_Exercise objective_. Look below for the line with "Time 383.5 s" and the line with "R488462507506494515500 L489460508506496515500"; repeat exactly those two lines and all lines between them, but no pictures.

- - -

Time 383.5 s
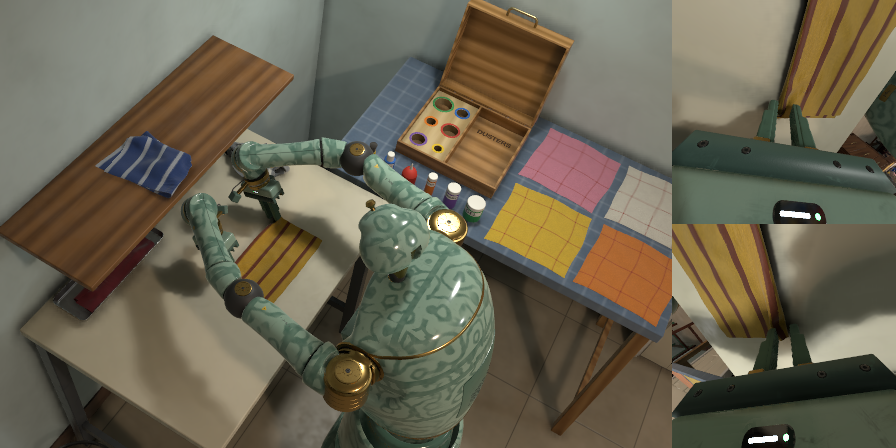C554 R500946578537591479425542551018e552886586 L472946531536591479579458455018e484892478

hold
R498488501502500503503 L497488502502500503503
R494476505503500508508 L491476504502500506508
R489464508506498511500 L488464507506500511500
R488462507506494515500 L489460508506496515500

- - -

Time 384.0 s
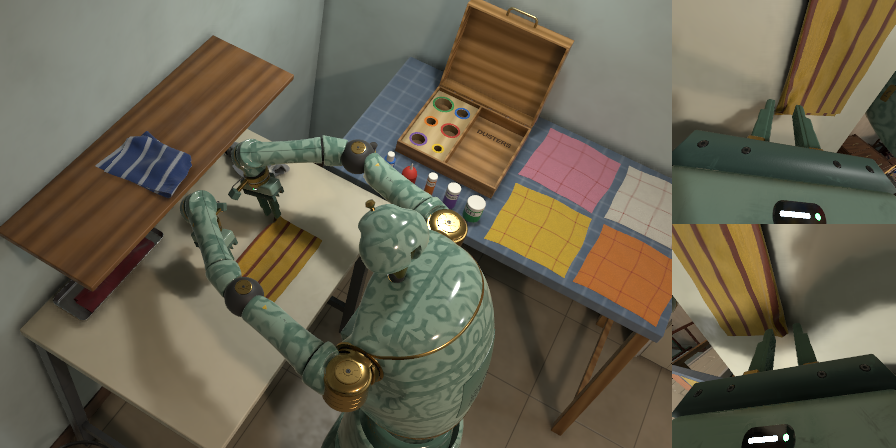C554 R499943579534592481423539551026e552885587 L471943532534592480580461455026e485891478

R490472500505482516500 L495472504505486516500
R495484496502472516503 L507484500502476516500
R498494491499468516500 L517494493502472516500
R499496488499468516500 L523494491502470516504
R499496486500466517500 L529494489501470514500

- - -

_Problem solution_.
Time 383.5 s
C554 R500946578537591479425542551018e552886586 L472946531536591479579458455018e484892478

hold
R498488501502500503503 L497488502502500503503
R494476505503500508508 L491476504502500506508
R489464508506498511500 L488464507506500511500
R488462507506494515500 L489460508506496515500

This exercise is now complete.